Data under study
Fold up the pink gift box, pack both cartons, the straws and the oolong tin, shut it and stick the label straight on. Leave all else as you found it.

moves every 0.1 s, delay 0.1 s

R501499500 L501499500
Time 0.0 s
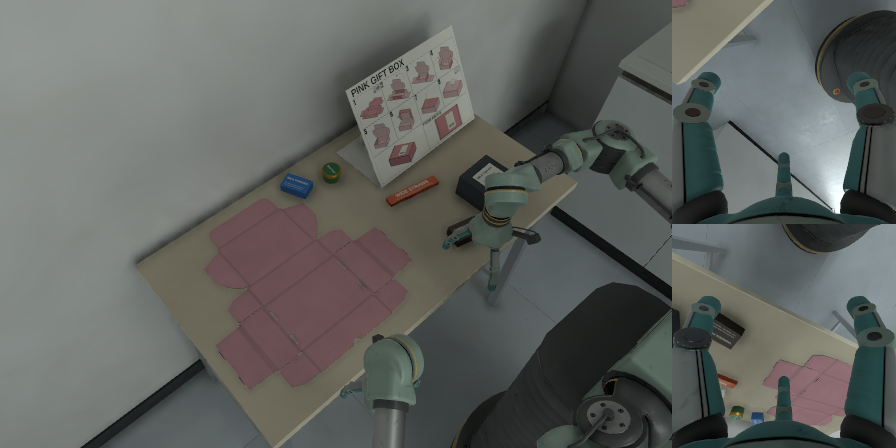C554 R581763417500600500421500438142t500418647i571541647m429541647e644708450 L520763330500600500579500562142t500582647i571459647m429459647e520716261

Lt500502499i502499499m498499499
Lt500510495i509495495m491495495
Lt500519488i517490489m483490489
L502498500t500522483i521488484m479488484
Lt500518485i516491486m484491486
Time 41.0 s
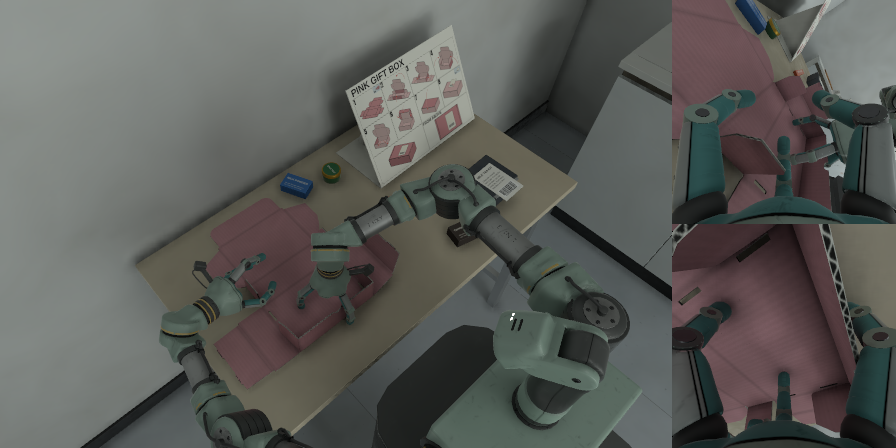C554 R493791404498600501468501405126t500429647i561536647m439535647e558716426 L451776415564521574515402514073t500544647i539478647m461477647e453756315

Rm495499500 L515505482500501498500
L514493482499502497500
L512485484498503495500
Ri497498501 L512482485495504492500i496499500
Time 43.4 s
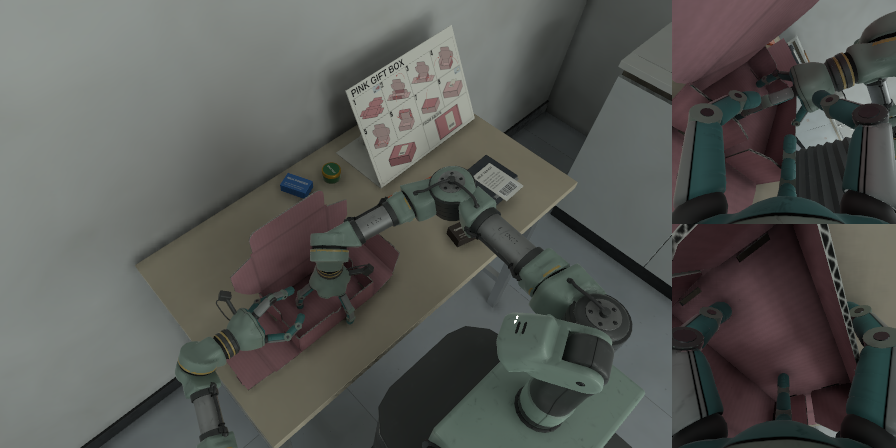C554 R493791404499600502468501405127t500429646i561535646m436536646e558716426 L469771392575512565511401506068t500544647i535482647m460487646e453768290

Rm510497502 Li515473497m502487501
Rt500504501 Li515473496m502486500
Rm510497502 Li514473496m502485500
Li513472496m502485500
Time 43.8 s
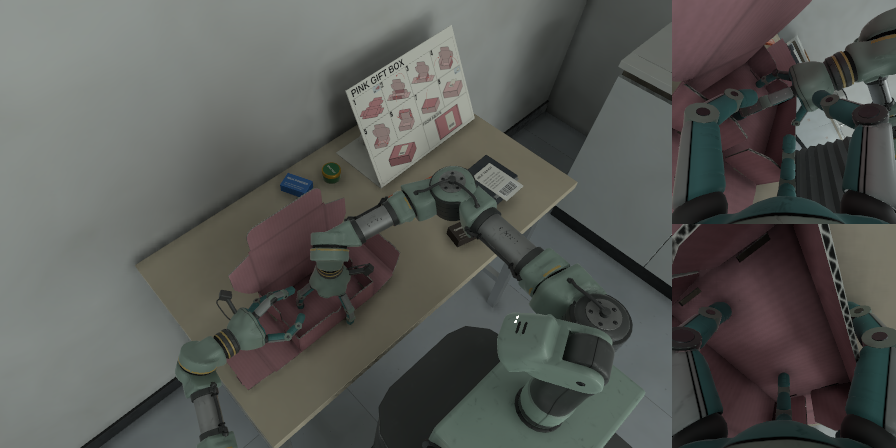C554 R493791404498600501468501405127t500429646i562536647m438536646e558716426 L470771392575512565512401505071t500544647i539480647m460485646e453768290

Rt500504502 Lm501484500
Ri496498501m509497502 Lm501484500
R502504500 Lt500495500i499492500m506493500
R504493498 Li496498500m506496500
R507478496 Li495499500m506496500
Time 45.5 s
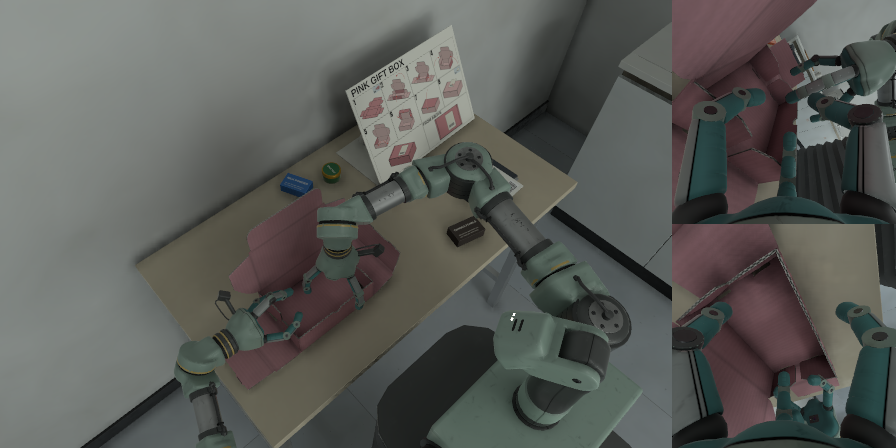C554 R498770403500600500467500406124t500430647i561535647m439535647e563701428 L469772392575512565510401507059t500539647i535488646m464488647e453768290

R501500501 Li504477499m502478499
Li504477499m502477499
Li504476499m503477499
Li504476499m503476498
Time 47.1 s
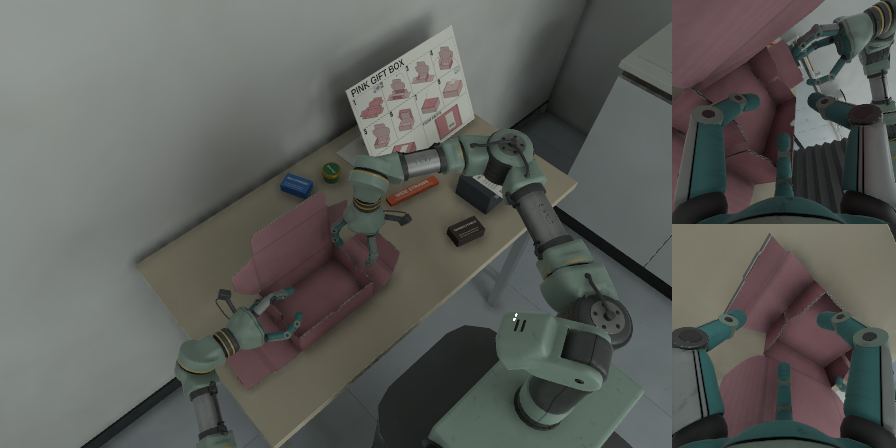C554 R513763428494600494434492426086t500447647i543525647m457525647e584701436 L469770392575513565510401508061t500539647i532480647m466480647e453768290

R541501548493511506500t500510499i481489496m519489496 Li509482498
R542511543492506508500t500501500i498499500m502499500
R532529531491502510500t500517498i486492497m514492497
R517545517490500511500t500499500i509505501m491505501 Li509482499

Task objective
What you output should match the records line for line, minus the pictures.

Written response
Fold up the pink gift box, pack both cartons, the straws and the oolong tin, shut it and stick the label straight on. Leave all else as you found it.

moves every 0.1 s, delay 0.1 s

R501499500 L501499500
Time 0.0 s
C554 R581763417500600500421500438142t500418647i571541647m429541647e644708450 L520763330500600500579500562142t500582647i571459647m429459647e520716261

Lt500502499i502499499m498499499
Lt500510495i509495495m491495495
Lt500519488i517490489m483490489
L502498500t500522483i521488484m479488484
Lt500518485i516491486m484491486
Time 41.0 s
C554 R493791404498600501468501405126t500429647i561536647m439535647e558716426 L451776415564521574515402514073t500544647i539478647m461477647e453756315

Rm495499500 L515505482500501498500
L514493482499502497500
L512485484498503495500
Ri497498501 L512482485495504492500i496499500
Time 43.4 s
C554 R493791404499600502468501405127t500429646i561535646m436536646e558716426 L469771392575512565511401506068t500544647i535482647m460487646e453768290

Rm510497502 Li515473497m502487501
Rt500504501 Li515473496m502486500
Rm510497502 Li514473496m502485500
Li513472496m502485500
Time 43.8 s
C554 R493791404498600501468501405127t500429646i562536647m438536646e558716426 L470771392575512565512401505071t500544647i539480647m460485646e453768290

Rt500504502 Lm501484500
Ri496498501m509497502 Lm501484500
R502504500 Lt500495500i499492500m506493500
R504493498 Li496498500m506496500
R507478496 Li495499500m506496500
Time 45.5 s
C554 R498770403500600500467500406124t500430647i561535647m439535647e563701428 L469772392575512565510401507059t500539647i535488646m464488647e453768290

R501500501 Li504477499m502478499
Li504477499m502477499
Li504476499m503477499
Li504476499m503476498
Time 47.1 s
C554 R513763428494600494434492426086t500447647i543525647m457525647e584701436 L469770392575513565510401508061t500539647i532480647m466480647e453768290

R541501548493511506500t500510499i481489496m519489496 Li509482498
R542511543492506508500t500501500i498499500m502499500
R532529531491502510500t500517498i486492497m514492497
R517545517490500511500t500499500i509505501m491505501 Li509482499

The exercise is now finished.